Design and construction
- Architect: Sydney Mitchell
- Architecture firm: Sydney Mitchell and Wilson

Website
- eusa.ed.ac.uk

Listed Building – Category B
- Designated: 13 December 1970
- Reference no.: LB27998

= Teviot Row House =

Students' union building in Edinburgh, Scotland

Teviot Row House, or Teviot (/ˈtiːviət/), is one of the student union buildings at the University of Edinburgh, Scotland. Run by Edinburgh University Students' Association (EUSA), the building in Bristo Square is the oldest purpose built student union building in the world, having been opened in 1889.

== Facilities ==

Teviot has six bars, including The Library Bar serving food à la carte; The New Amphion café and bar with counter meals alongside meals à la carte; The Underground nightclub; the union's original single bar, The Lounge Bar; The Loft Bar, complete with a roof terrace; and The Sports Bar with live sport and billiard tables.

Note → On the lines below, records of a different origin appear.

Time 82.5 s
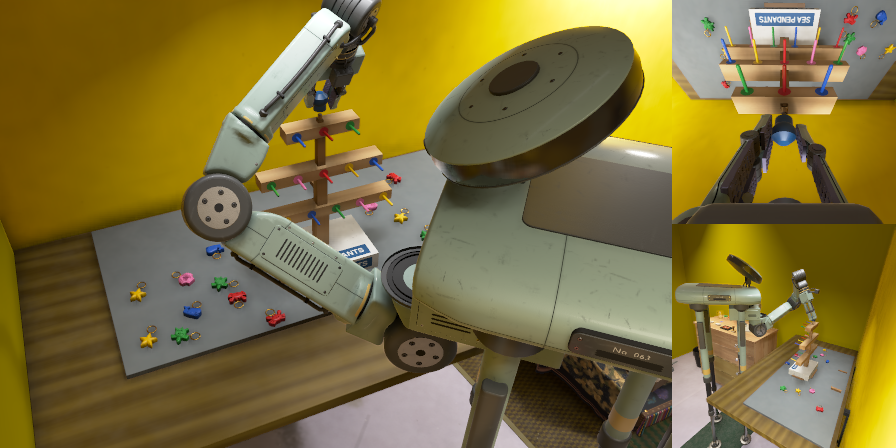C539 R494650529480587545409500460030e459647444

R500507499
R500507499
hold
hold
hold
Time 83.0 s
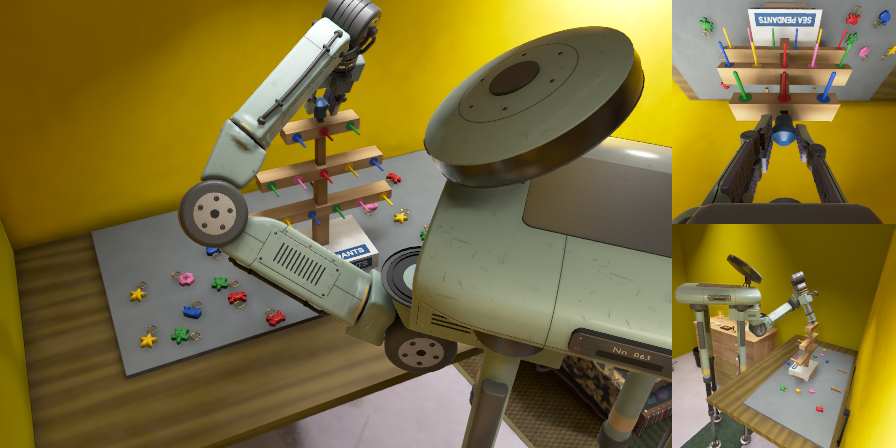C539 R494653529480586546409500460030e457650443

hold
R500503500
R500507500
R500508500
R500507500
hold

Other rooms include The Debating Hall, The Dining Room and The Study, alongside several smaller meeting rooms available to student societies. In 2014 the privately operated Teviot Print Shop was opened in the reception area.

== Activities ==

During the university period Teviot hosts a number of regular events catered towards local students. These include Open Mic Nights, Monday Night Jazz, club nights and a popular Sunday night Teviot Pursuits pub quiz. Special one-off annual events using the entire building include a Christmas party, the Graduation Ball, and a Hallowe'en party. The building also plays host to EUSA's regular democratic meetings and student society events.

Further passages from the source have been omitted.